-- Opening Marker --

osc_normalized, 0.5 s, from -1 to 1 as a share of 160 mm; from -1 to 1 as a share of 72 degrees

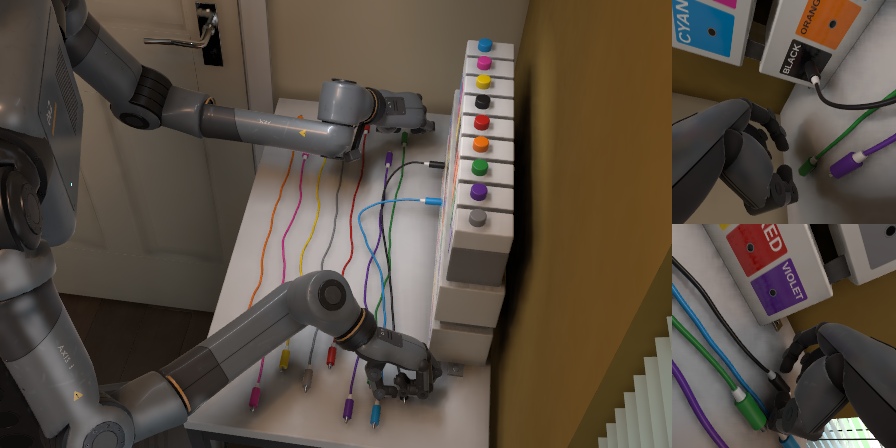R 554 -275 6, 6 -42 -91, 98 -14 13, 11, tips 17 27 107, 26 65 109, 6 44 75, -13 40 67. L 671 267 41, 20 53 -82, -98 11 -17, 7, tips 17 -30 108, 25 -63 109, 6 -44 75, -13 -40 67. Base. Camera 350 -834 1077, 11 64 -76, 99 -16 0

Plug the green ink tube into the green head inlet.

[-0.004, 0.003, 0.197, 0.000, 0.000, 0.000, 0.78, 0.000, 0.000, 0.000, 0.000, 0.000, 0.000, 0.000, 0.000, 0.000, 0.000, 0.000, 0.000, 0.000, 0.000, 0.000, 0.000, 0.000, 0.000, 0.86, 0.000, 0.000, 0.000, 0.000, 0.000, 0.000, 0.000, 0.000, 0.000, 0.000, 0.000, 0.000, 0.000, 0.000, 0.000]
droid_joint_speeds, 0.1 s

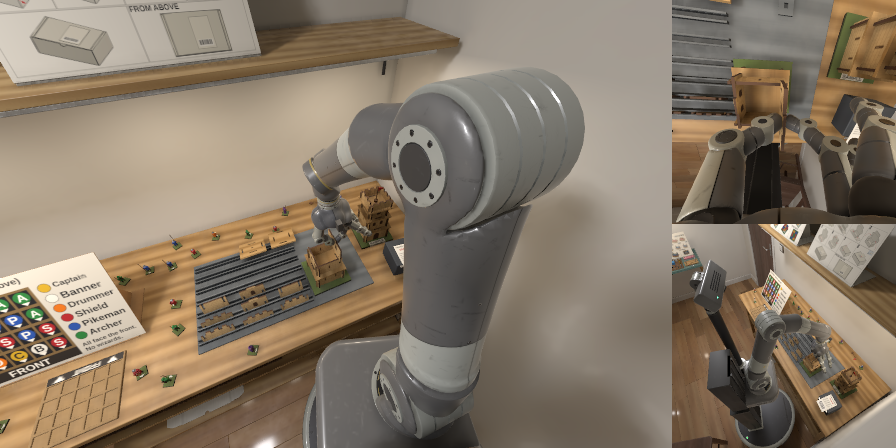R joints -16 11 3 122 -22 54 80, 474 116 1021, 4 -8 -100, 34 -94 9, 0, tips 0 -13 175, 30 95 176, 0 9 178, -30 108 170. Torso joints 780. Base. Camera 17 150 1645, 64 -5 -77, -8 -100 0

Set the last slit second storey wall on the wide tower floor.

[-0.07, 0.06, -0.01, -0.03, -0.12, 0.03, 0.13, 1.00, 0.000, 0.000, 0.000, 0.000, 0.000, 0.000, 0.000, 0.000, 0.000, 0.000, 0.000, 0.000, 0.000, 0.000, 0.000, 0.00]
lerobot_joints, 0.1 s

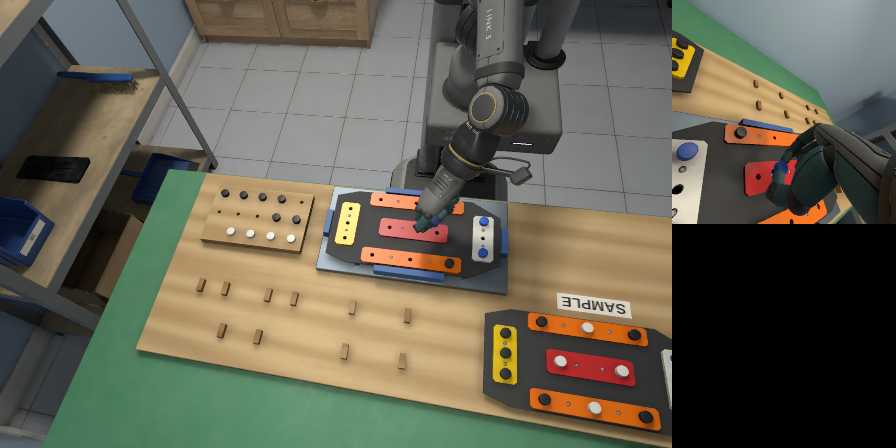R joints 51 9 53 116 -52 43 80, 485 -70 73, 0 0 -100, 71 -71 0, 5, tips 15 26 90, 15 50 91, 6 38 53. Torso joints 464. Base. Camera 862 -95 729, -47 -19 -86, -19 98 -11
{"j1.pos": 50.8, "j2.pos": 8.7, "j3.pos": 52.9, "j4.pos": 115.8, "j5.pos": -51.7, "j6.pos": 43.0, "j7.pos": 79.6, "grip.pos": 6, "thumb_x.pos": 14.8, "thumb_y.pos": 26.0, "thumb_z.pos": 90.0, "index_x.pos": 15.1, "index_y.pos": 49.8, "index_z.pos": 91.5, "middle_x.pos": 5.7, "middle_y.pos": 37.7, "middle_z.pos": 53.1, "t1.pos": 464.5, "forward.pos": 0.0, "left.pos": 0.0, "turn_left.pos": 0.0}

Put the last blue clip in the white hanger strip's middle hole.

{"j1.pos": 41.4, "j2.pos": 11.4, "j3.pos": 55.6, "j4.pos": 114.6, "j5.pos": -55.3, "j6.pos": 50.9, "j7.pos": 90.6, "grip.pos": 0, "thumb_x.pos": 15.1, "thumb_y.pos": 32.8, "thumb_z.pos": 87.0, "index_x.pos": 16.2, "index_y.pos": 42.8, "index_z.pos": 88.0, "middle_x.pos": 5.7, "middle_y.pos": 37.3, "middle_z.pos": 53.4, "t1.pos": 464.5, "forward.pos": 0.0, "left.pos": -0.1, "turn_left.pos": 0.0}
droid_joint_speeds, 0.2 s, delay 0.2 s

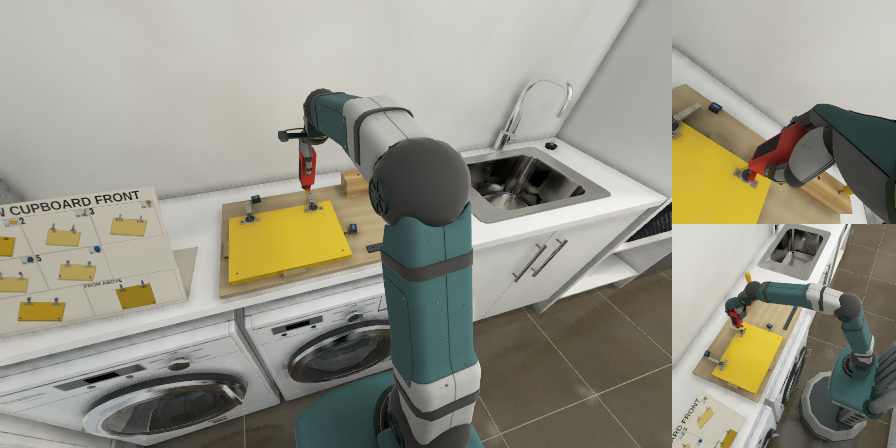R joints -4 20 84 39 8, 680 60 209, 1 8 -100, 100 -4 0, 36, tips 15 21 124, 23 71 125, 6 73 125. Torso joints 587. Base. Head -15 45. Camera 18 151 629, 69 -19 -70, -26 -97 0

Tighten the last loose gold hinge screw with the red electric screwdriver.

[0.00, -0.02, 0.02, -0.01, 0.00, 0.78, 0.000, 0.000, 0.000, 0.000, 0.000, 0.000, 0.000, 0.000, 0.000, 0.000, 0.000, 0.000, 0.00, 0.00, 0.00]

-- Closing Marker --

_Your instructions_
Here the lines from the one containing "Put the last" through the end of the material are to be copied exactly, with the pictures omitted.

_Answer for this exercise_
Put the last blue clip in the white hanger strip's middle hole.

{"j1.pos": 41.4, "j2.pos": 11.4, "j3.pos": 55.6, "j4.pos": 114.6, "j5.pos": -55.3, "j6.pos": 50.9, "j7.pos": 90.6, "grip.pos": 0, "thumb_x.pos": 15.1, "thumb_y.pos": 32.8, "thumb_z.pos": 87.0, "index_x.pos": 16.2, "index_y.pos": 42.8, "index_z.pos": 88.0, "middle_x.pos": 5.7, "middle_y.pos": 37.3, "middle_z.pos": 53.4, "t1.pos": 464.5, "forward.pos": 0.0, "left.pos": -0.1, "turn_left.pos": 0.0}
droid_joint_speeds, 0.2 s, delay 0.2 s

R joints -4 20 84 39 8, 680 60 209, 1 8 -100, 100 -4 0, 36, tips 15 21 124, 23 71 125, 6 73 125. Torso joints 587. Base. Head -15 45. Camera 18 151 629, 69 -19 -70, -26 -97 0

Tighten the last loose gold hinge screw with the red electric screwdriver.

[0.00, -0.02, 0.02, -0.01, 0.00, 0.78, 0.000, 0.000, 0.000, 0.000, 0.000, 0.000, 0.000, 0.000, 0.000, 0.000, 0.000, 0.000, 0.00, 0.00, 0.00]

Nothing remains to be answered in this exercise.